A família também lançou a World Liberty Financial, e os filhos de Trump investiram na mineração de criptomoedas por meio da American Bitcoin Corp. Outro impulso veio da Trump Media, que teve um aumento significativo de valor após uma fusão com a TAE Technologies, empresa do setor de fusão nuclear.
Mesmo após uma queda de mais de 70% em relação às máximas de janeiro, o ativo valorizou bilhões. Um tribunal também anulou a multa civil de US$ 464 milhões imposta a Trump, embora a decisão sobre a fraude tenha sido mantida.
Bilionários perdedores sofrem quedas acentuadas em imóveis, IPOs e criptomoedas
Nem todos saíram ganhando . Manuel Villar perdeu US$ 12,6 bilhões, reduzindo seu patrimônio líquido para US$ 10 bilhões. Sua empresa, a Golden MV Holdings, entrou em colapso após uma paralisação de seis meses nas negociações, relacionada a um negócio imobiliário obscuro. As ações caíram mais de 80% quando as negociações foram retomadas. Villar também se desfez de sua participação na PrimeWater, que estava sob investigação do governo.
Bob Pender e Mike Sabel, fundadores da Venture Global, perderam US$ 17,7 bilhões cada um. A empresa realizou um IPO muito aguardado em janeiro, mas a fraca demanda forçou uma redução no volume de ações negociadas. Em seguida, vieram os resultados financeiros ruins e uma derrota na batalha judicial contra a BP Plc. As ações agora caíram mais de 70%.

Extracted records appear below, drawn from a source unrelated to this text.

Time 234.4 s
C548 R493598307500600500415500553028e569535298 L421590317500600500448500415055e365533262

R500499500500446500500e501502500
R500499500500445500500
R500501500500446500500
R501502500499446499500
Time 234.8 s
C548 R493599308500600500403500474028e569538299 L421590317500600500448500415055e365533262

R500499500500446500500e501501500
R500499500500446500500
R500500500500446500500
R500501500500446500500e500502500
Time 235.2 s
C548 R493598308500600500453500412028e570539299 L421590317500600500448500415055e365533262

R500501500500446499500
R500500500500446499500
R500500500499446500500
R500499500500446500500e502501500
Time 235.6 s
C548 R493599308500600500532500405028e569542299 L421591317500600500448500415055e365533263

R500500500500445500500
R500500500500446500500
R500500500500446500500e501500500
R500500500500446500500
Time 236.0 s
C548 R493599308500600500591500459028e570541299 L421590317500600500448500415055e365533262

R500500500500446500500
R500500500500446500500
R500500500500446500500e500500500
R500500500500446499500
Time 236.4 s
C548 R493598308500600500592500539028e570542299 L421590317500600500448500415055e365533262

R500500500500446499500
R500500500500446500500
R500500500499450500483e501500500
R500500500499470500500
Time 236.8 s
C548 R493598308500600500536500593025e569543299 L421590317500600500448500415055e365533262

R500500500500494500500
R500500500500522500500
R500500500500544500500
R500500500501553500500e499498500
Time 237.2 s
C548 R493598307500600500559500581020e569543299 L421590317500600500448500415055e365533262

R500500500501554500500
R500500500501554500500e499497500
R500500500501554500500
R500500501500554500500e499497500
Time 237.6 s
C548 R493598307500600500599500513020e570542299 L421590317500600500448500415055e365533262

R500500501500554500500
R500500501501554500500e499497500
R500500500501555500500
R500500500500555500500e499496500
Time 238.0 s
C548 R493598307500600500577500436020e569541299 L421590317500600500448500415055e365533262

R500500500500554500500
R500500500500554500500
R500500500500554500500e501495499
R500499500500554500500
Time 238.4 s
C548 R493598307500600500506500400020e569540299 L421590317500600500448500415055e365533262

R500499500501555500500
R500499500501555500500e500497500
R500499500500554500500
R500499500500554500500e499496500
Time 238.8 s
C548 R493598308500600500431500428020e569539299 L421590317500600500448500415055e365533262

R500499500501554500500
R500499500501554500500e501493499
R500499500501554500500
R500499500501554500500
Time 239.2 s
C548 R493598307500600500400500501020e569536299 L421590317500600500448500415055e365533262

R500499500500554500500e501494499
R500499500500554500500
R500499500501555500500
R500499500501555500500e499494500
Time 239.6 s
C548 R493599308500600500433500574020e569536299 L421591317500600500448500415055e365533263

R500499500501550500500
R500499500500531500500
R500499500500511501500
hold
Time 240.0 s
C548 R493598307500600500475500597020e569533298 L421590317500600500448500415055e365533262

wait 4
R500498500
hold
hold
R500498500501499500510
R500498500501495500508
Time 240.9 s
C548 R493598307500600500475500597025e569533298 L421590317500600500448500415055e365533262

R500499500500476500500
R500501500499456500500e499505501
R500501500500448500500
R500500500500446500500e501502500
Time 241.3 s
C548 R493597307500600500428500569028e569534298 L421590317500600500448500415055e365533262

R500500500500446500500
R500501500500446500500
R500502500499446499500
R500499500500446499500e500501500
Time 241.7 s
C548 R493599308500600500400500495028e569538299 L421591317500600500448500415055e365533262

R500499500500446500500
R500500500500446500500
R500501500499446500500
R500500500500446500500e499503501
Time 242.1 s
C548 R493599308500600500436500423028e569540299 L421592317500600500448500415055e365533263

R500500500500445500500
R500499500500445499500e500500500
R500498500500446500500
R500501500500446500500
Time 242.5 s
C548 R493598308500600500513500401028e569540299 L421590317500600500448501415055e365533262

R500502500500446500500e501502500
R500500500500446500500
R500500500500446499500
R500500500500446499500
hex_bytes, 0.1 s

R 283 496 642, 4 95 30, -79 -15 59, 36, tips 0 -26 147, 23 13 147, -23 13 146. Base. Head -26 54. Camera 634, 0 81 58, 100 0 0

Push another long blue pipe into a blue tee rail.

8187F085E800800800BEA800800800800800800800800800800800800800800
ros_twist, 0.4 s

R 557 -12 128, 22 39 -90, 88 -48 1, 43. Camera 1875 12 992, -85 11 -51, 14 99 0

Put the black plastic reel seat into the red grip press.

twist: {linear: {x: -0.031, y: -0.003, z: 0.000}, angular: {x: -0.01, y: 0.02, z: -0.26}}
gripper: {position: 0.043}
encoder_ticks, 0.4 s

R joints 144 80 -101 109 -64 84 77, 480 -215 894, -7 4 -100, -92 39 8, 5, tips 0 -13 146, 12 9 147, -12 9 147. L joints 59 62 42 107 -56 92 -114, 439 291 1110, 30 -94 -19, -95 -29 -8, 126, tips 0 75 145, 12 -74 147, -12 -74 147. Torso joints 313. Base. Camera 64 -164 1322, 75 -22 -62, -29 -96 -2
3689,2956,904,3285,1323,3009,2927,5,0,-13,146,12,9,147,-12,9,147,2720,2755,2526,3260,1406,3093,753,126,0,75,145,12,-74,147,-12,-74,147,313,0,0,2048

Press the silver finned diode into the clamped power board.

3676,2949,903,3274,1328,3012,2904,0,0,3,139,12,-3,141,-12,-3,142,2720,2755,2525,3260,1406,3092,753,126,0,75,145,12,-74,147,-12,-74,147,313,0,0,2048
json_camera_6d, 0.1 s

O patrimônio líquido do chinês Wang Xing caiu US$ 3,5 bilhões, fechando em US$ 7,9 bilhões. Sua empresa, a Meituan, apesar de um bom ano para as ações chinesas em geral, sofreu um grande baque. A empresa registrou seu primeiro prejuízo líquido em anos em novembro.
A demanda interna enfraqueceu, e a concorrência de rivais como JD.com e Alibaba não ajudou. A Meituan tentou crescer no exterior, lançando operações no Brasil e no Oriente Médio, mas não foi o suficiente para estancar a sangria.